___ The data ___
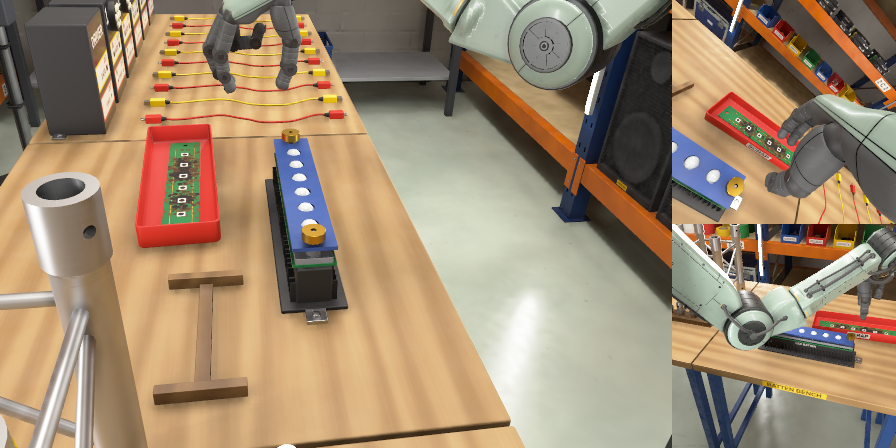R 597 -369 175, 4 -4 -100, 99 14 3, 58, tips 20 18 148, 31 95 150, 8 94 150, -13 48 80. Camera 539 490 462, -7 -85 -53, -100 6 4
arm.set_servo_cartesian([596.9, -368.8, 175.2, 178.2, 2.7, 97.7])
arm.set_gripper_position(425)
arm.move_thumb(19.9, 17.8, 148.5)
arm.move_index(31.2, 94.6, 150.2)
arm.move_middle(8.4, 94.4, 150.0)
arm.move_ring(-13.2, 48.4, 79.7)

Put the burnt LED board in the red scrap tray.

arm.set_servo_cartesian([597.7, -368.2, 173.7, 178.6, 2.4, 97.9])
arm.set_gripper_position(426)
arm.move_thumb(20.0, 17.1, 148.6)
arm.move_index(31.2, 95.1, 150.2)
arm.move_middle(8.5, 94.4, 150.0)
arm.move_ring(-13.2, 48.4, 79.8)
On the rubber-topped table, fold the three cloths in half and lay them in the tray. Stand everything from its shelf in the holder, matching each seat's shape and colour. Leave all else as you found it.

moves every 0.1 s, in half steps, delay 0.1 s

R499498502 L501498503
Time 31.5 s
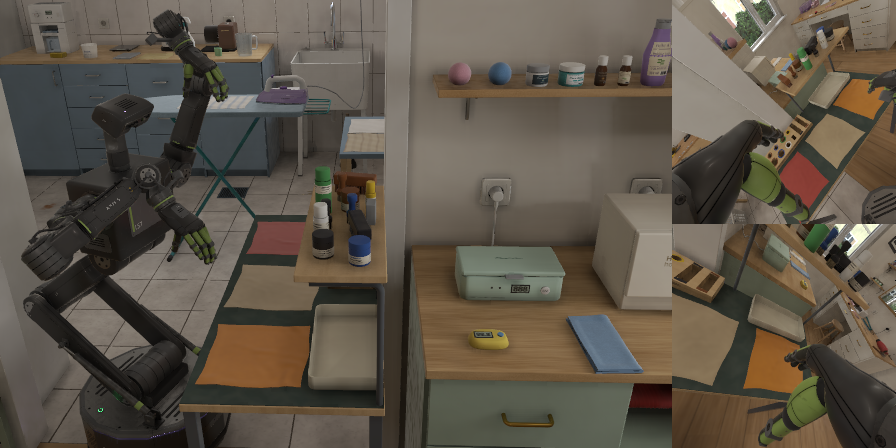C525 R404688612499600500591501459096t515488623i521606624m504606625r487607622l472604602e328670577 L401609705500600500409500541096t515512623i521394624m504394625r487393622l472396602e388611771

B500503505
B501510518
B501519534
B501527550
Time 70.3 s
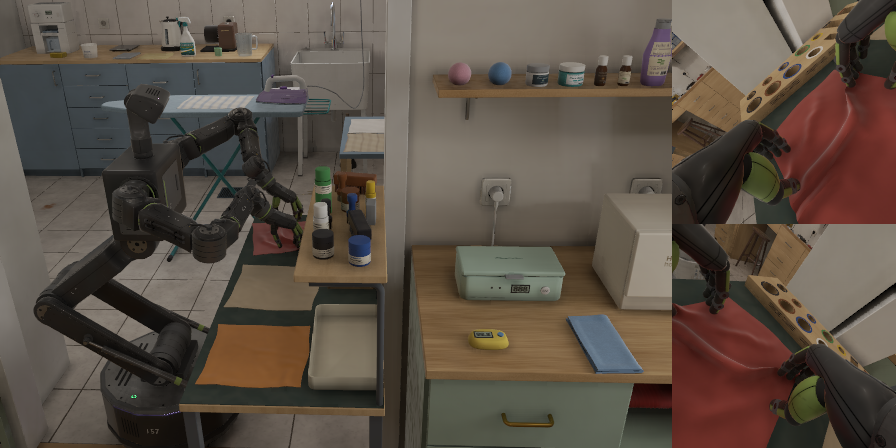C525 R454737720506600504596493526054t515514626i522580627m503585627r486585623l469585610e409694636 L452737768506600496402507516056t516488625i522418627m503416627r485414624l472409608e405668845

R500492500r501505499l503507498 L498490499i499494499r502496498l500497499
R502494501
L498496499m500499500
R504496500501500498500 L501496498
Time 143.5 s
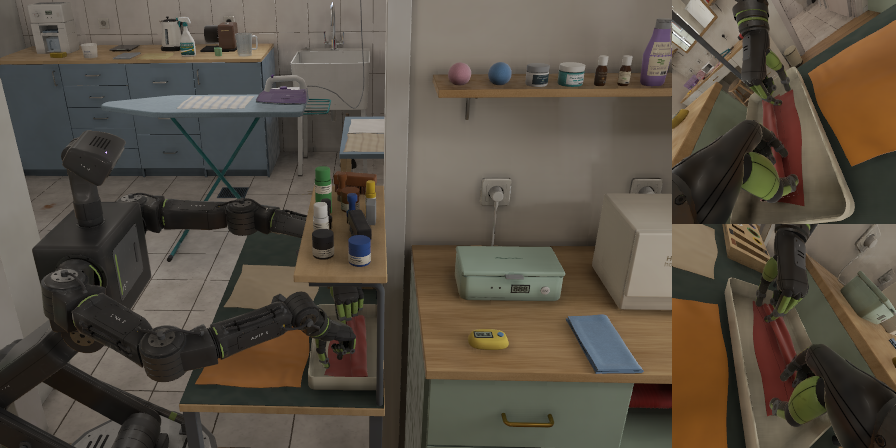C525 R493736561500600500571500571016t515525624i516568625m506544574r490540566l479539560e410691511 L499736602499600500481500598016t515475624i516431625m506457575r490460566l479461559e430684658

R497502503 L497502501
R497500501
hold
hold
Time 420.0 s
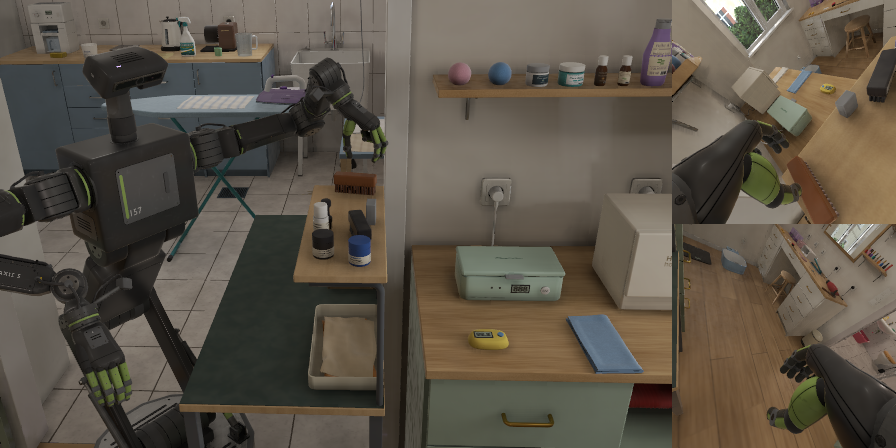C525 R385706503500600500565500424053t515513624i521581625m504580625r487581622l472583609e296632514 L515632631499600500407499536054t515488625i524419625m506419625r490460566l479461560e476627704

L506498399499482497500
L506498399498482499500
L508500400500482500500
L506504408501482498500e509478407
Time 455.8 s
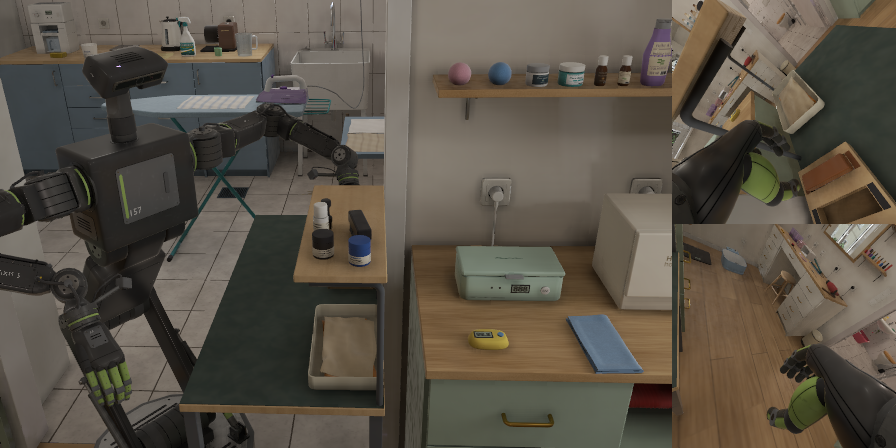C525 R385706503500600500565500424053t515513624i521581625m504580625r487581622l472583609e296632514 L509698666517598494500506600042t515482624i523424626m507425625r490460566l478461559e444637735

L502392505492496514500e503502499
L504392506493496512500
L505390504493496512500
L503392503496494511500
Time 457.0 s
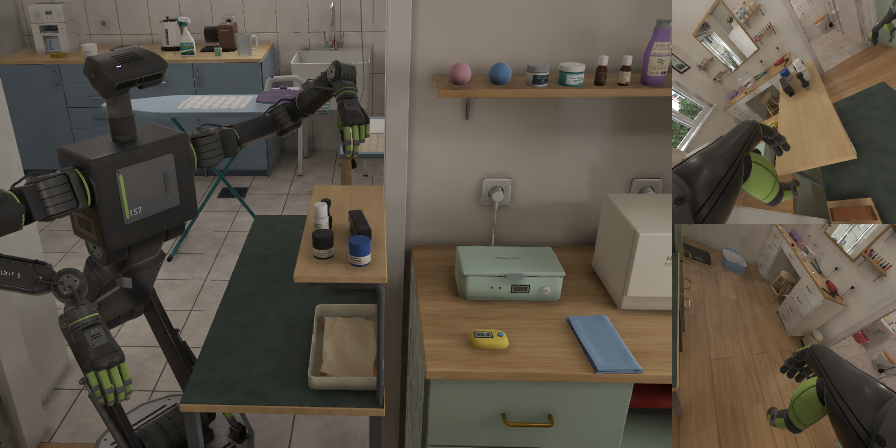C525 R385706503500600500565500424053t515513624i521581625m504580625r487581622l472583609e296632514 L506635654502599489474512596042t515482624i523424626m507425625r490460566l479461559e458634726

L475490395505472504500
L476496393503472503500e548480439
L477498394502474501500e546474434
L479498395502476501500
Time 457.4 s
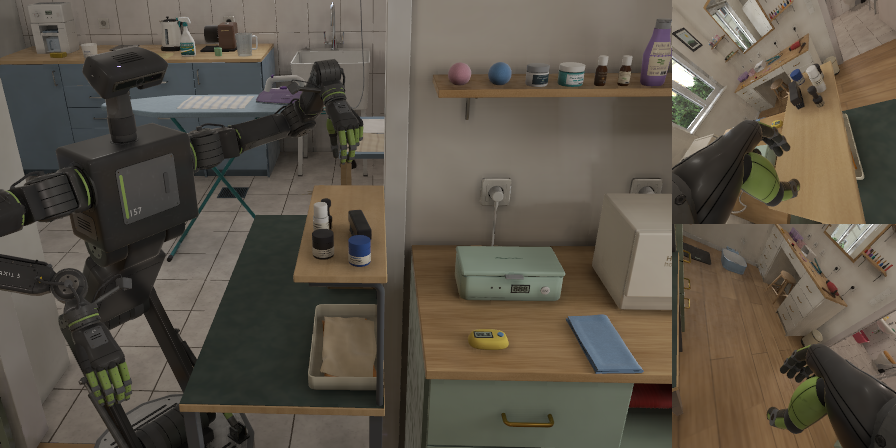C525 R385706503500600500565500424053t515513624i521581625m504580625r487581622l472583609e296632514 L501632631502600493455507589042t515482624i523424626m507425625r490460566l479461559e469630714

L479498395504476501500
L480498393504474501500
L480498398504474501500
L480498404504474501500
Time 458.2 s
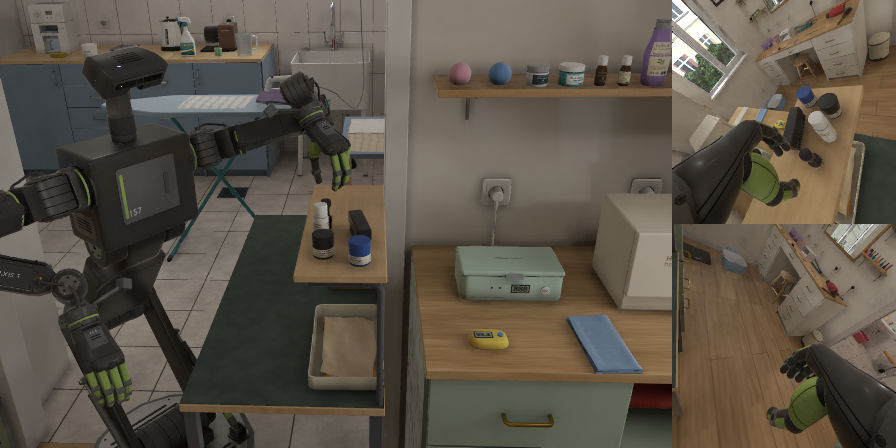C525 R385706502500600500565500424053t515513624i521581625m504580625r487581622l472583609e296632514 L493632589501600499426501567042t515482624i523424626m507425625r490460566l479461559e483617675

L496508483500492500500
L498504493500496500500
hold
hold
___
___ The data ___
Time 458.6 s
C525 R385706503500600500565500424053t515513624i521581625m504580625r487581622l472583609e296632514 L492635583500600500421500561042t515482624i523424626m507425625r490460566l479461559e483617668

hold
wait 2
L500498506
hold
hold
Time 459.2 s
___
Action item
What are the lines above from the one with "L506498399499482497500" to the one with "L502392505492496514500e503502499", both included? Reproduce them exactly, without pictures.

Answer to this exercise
L506498399499482497500
L506498399498482499500
L508500400500482500500
L506504408501482498500e509478407
Time 455.8 s
C525 R385706503500600500565500424053t515513624i521581625m504580625r487581622l472583609e296632514 L509698666517598494500506600042t515482624i523424626m507425625r490460566l478461559e444637735

L502392505492496514500e503502499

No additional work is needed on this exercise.